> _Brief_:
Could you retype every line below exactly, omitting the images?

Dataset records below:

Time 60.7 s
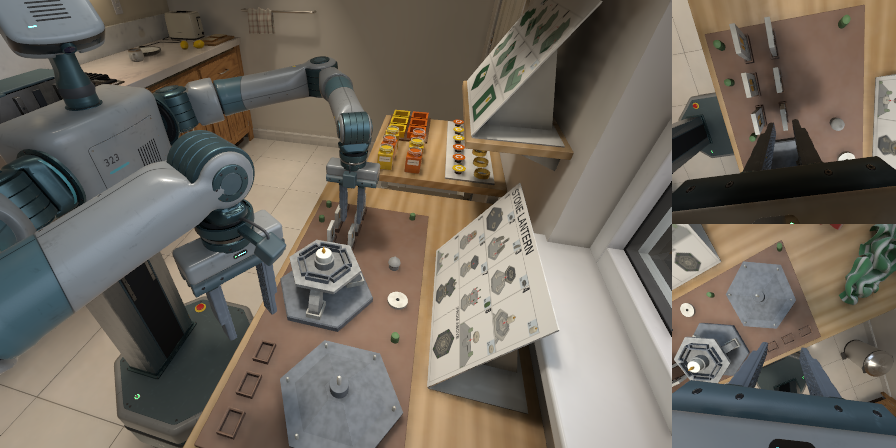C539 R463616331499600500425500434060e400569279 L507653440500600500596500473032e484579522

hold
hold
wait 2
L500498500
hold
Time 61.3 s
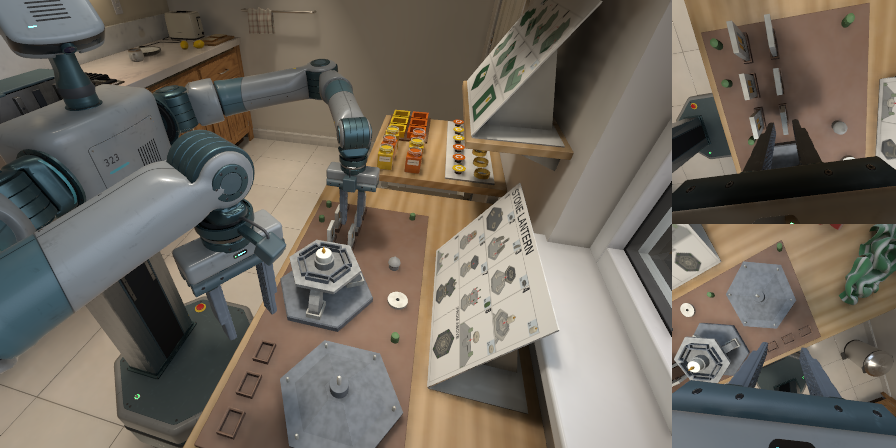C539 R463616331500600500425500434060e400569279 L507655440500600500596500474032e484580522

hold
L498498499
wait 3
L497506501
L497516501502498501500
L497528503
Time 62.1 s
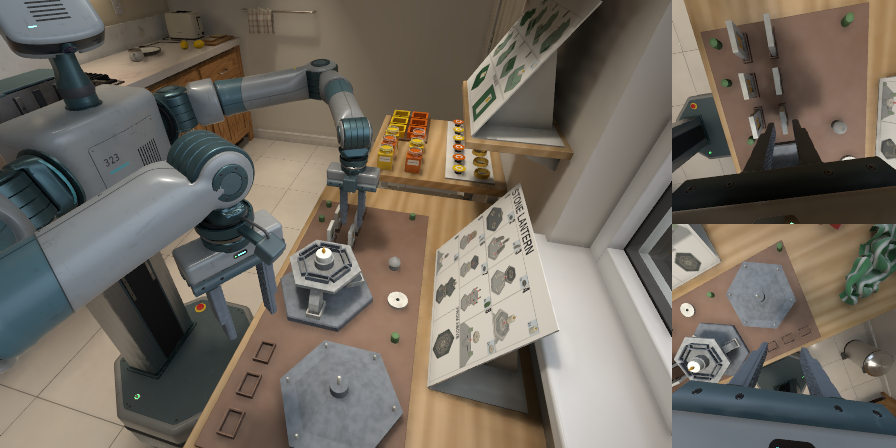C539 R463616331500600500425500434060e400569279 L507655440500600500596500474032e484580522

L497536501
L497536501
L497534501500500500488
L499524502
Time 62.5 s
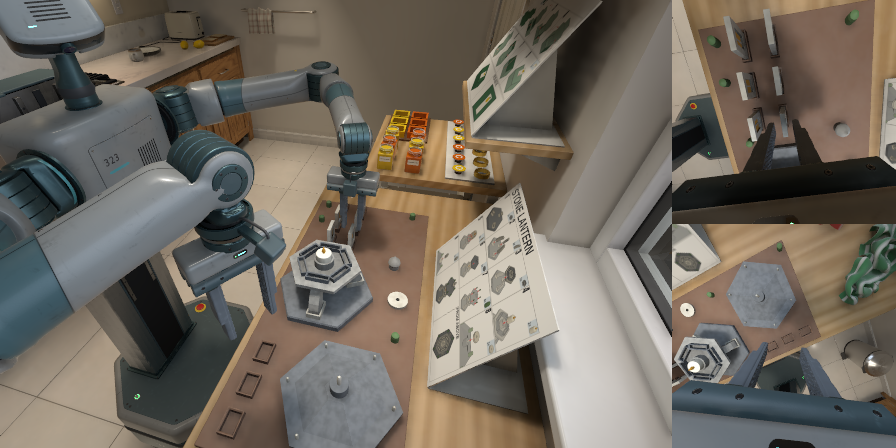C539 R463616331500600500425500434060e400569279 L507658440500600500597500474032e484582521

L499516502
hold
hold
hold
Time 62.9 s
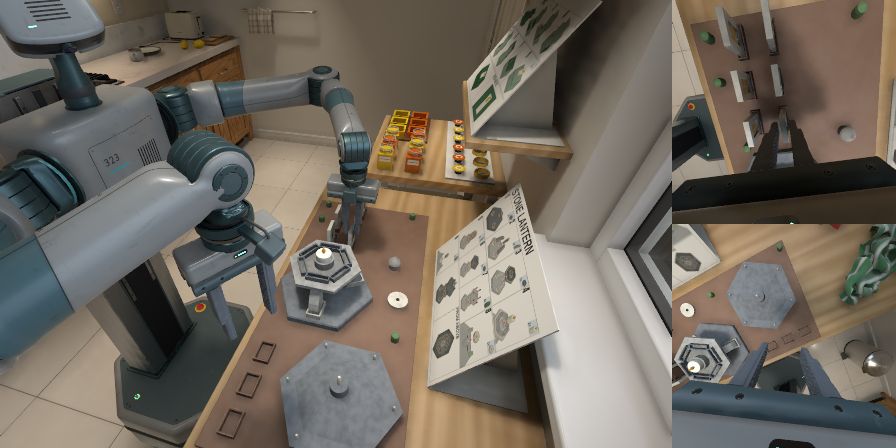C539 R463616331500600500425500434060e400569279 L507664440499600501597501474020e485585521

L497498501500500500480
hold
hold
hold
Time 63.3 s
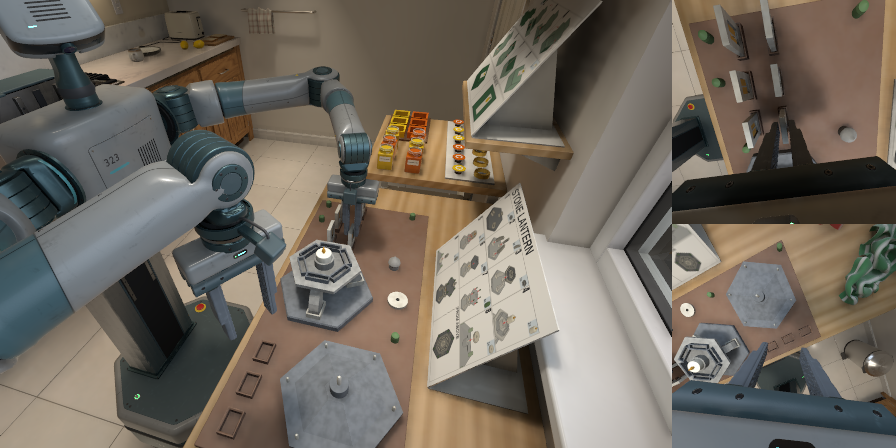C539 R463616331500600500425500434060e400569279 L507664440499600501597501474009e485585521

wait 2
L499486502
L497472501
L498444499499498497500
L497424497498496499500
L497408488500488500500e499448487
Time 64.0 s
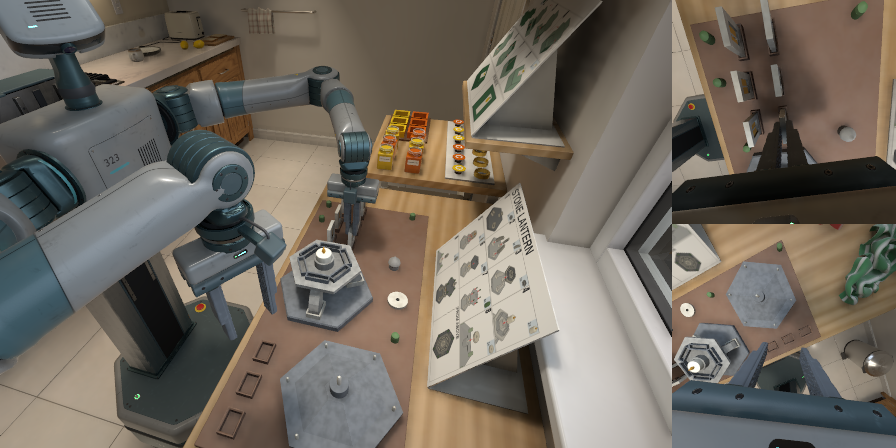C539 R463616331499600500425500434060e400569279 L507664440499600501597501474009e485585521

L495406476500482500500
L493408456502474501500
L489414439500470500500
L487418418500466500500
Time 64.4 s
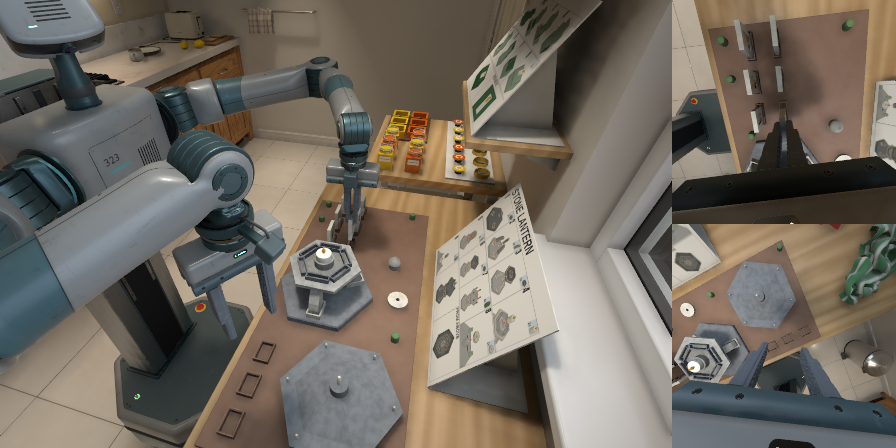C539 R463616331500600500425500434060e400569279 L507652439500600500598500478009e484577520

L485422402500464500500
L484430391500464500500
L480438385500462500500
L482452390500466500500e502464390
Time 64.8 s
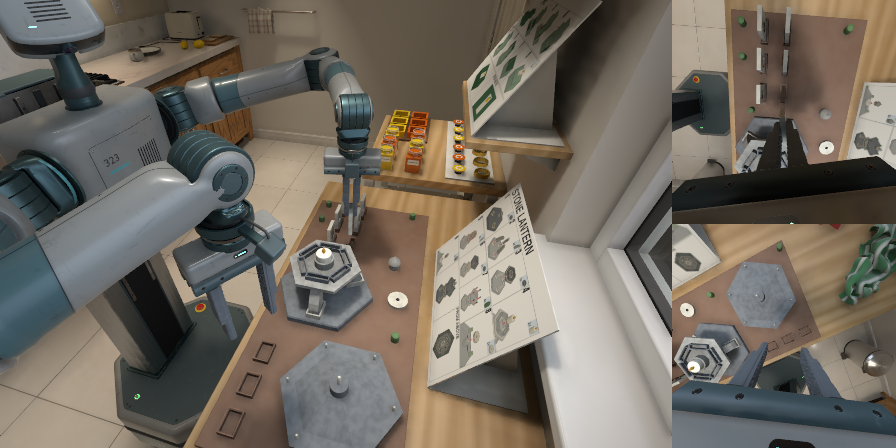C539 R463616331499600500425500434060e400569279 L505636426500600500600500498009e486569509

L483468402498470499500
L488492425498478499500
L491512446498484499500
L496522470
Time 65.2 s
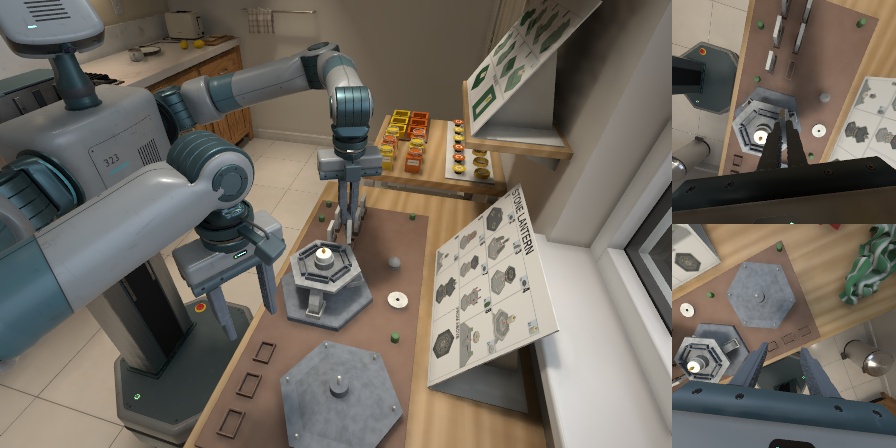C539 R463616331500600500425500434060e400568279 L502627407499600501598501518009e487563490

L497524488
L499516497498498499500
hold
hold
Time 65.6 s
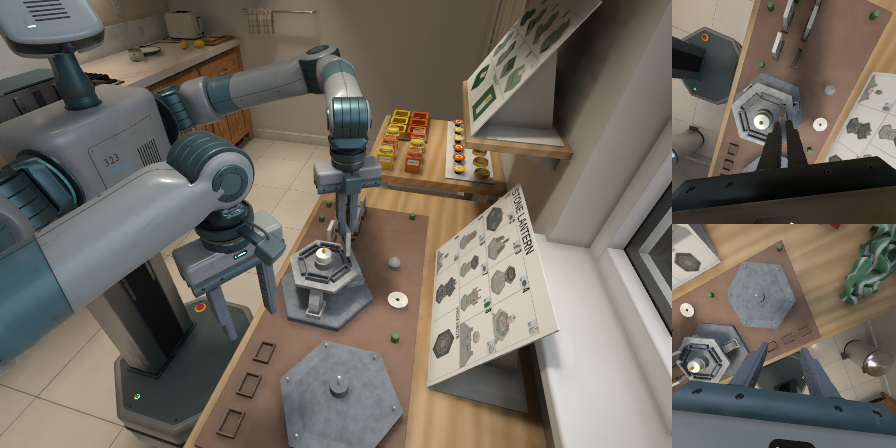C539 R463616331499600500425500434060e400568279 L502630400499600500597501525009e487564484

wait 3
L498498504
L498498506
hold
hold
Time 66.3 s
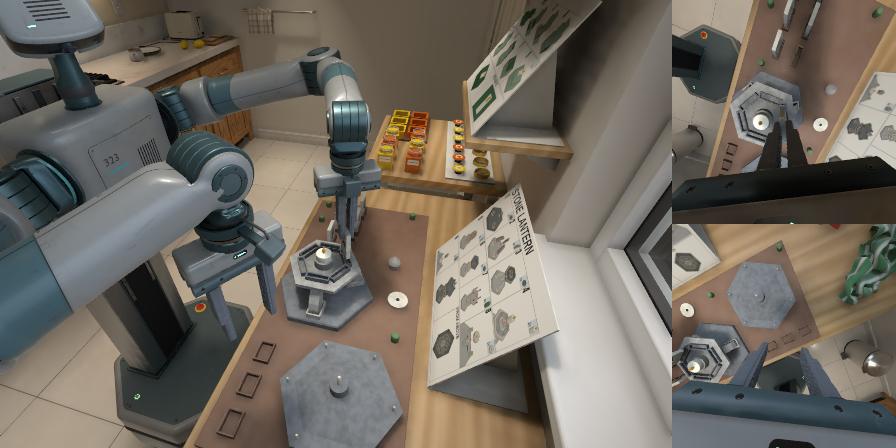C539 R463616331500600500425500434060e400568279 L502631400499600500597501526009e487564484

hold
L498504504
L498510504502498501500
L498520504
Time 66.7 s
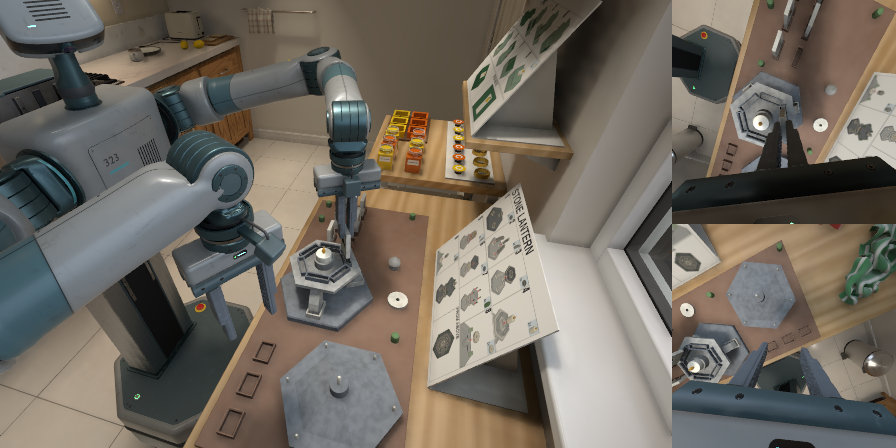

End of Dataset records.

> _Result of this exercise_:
Time 60.7 s
C539 R463616331499600500425500434060e400569279 L507653440500600500596500473032e484579522

hold
hold
wait 2
L500498500
hold
Time 61.3 s
C539 R463616331500600500425500434060e400569279 L507655440500600500596500474032e484580522

hold
L498498499
wait 3
L497506501
L497516501502498501500
L497528503
Time 62.1 s
C539 R463616331500600500425500434060e400569279 L507655440500600500596500474032e484580522

L497536501
L497536501
L497534501500500500488
L499524502
Time 62.5 s
C539 R463616331500600500425500434060e400569279 L507658440500600500597500474032e484582521

L499516502
hold
hold
hold
Time 62.9 s
C539 R463616331500600500425500434060e400569279 L507664440499600501597501474020e485585521

L497498501500500500480
hold
hold
hold
Time 63.3 s
C539 R463616331500600500425500434060e400569279 L507664440499600501597501474009e485585521

wait 2
L499486502
L497472501
L498444499499498497500
L497424497498496499500
L497408488500488500500e499448487
Time 64.0 s
C539 R463616331499600500425500434060e400569279 L507664440499600501597501474009e485585521

L495406476500482500500
L493408456502474501500
L489414439500470500500
L487418418500466500500
Time 64.4 s
C539 R463616331500600500425500434060e400569279 L507652439500600500598500478009e484577520

L485422402500464500500
L484430391500464500500
L480438385500462500500
L482452390500466500500e502464390
Time 64.8 s
C539 R463616331499600500425500434060e400569279 L505636426500600500600500498009e486569509

L483468402498470499500
L488492425498478499500
L491512446498484499500
L496522470
Time 65.2 s
C539 R463616331500600500425500434060e400568279 L502627407499600501598501518009e487563490

L497524488
L499516497498498499500
hold
hold
Time 65.6 s
C539 R463616331499600500425500434060e400568279 L502630400499600500597501525009e487564484

wait 3
L498498504
L498498506
hold
hold
Time 66.3 s
C539 R463616331500600500425500434060e400568279 L502631400499600500597501526009e487564484

hold
L498504504
L498510504502498501500
L498520504
Time 66.7 s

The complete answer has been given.